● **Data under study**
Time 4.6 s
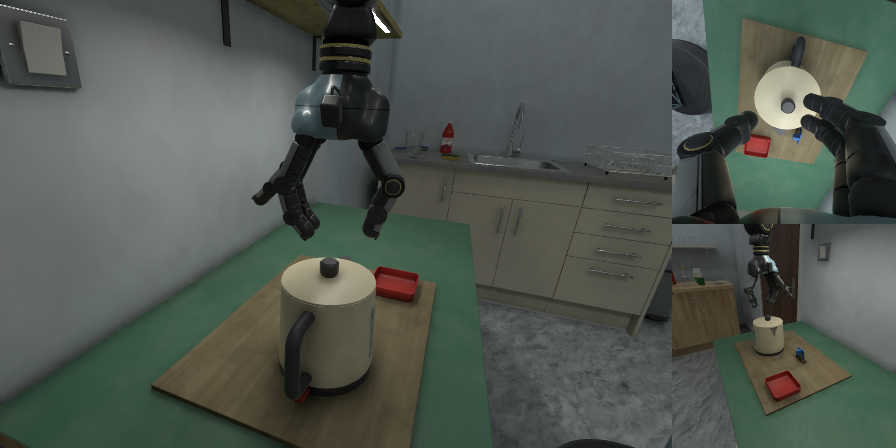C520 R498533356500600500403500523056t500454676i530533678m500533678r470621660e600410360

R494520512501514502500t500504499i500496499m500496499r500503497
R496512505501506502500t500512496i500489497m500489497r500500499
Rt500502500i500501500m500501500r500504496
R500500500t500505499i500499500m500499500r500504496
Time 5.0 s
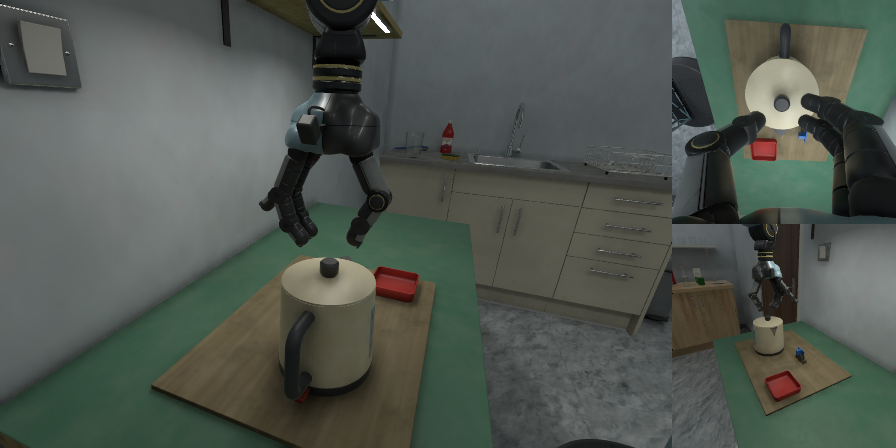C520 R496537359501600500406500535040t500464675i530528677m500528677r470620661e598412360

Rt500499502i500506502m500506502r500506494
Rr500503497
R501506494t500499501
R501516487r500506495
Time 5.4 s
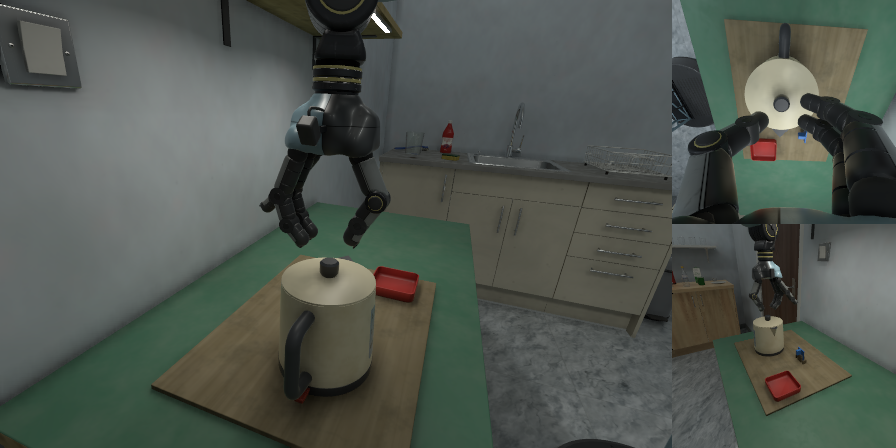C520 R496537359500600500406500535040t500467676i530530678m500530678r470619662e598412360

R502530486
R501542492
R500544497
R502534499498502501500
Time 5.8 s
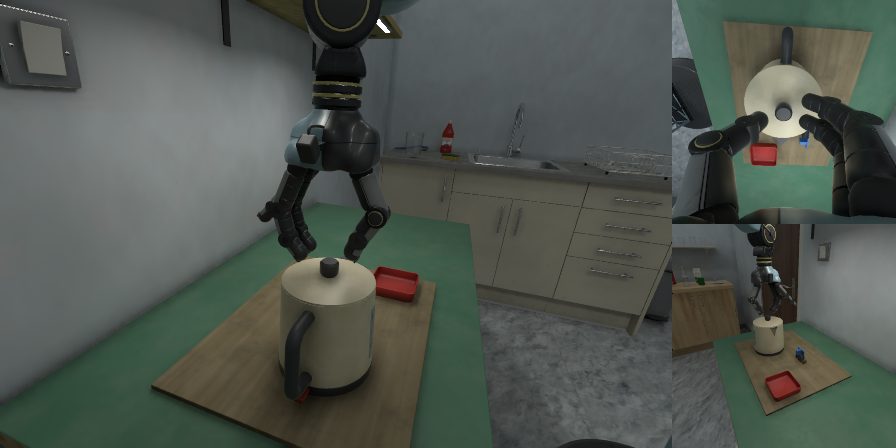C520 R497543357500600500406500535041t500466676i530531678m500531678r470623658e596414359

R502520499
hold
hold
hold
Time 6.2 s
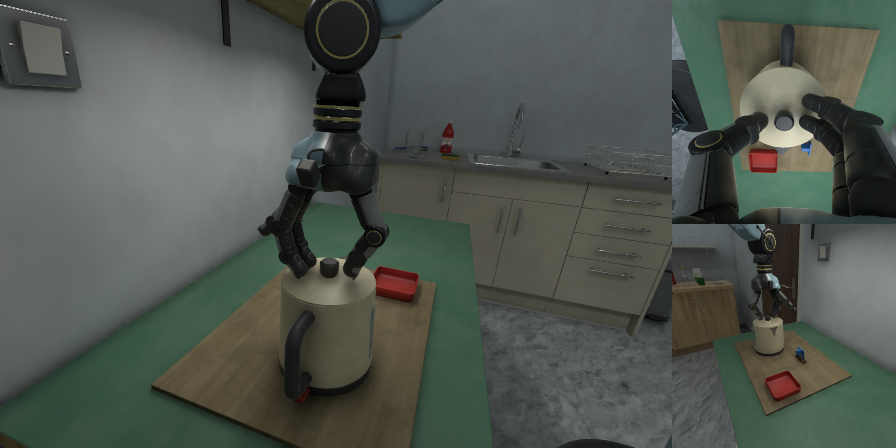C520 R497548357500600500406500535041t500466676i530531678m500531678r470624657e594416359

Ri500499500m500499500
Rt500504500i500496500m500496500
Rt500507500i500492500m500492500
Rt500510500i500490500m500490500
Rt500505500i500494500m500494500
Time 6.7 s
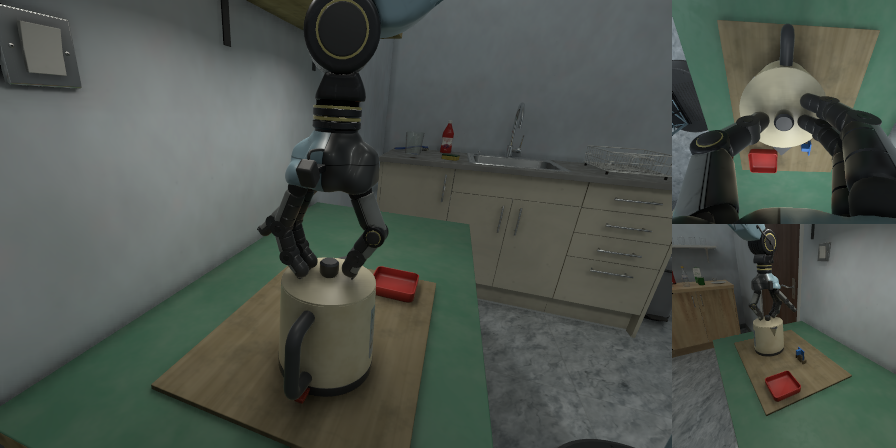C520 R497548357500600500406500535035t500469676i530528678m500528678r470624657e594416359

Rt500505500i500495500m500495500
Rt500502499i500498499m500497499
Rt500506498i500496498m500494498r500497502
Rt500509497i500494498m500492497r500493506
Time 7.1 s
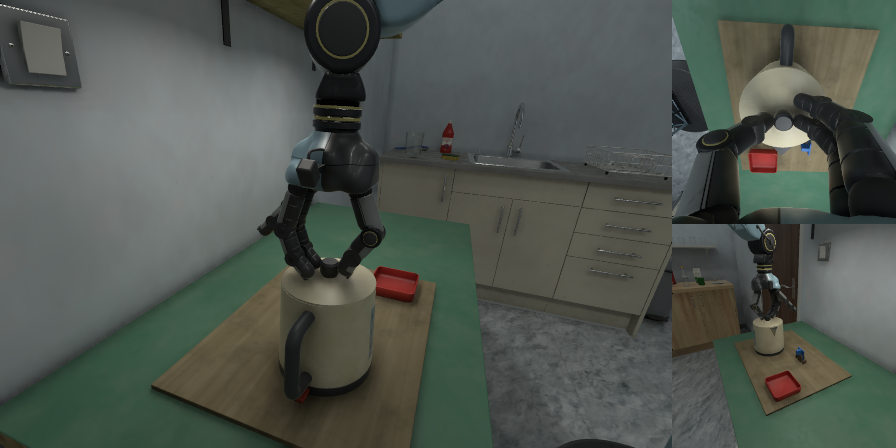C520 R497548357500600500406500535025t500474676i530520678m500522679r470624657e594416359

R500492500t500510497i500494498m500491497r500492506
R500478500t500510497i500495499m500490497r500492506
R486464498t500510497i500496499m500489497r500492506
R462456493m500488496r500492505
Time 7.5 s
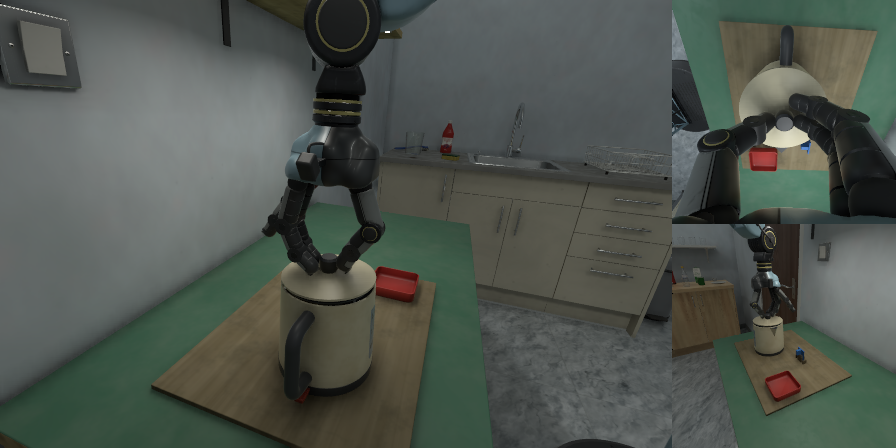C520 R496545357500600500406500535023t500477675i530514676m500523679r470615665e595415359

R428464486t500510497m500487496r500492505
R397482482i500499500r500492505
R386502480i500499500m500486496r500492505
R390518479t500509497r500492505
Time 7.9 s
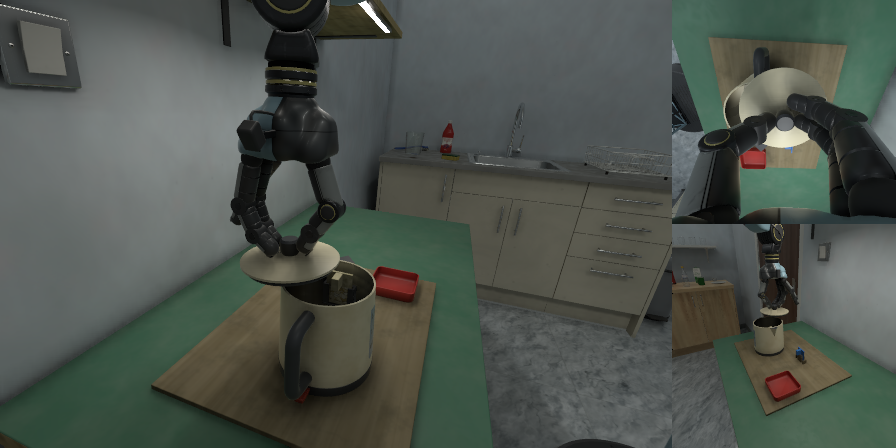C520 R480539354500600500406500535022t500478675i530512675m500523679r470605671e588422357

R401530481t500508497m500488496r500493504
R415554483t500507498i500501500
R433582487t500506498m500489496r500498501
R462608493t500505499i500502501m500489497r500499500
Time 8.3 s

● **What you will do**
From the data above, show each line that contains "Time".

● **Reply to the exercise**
Time 4.6 s
Time 5.0 s
Time 5.4 s
Time 5.8 s
Time 6.2 s
Time 6.7 s
Time 7.1 s
Time 7.5 s
Time 7.9 s
Time 8.3 s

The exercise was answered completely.